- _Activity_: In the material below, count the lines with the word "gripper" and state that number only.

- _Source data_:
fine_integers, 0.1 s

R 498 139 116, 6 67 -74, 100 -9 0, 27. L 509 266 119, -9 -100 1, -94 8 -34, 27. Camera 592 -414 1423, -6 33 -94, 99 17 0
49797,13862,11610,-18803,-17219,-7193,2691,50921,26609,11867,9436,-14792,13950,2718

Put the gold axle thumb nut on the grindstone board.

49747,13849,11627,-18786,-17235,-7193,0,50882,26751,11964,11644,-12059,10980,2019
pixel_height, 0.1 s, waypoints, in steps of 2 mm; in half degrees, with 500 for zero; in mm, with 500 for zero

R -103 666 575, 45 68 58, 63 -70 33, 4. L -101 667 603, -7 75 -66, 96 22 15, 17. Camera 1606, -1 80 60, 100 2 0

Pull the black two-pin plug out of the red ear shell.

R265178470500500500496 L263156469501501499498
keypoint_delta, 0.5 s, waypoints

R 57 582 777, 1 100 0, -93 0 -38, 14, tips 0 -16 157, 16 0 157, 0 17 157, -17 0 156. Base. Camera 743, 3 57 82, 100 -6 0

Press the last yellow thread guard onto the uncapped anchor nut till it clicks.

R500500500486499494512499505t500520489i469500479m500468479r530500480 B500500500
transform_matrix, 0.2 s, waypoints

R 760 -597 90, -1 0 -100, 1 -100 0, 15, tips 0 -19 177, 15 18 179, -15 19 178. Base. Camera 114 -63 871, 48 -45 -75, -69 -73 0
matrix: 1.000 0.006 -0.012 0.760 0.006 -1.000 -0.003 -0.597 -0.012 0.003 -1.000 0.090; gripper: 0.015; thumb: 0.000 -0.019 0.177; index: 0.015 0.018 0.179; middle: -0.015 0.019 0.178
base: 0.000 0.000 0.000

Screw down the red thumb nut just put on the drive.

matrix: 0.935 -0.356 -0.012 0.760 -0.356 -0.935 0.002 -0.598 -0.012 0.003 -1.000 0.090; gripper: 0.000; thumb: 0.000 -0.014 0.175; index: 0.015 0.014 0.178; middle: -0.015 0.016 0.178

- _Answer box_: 2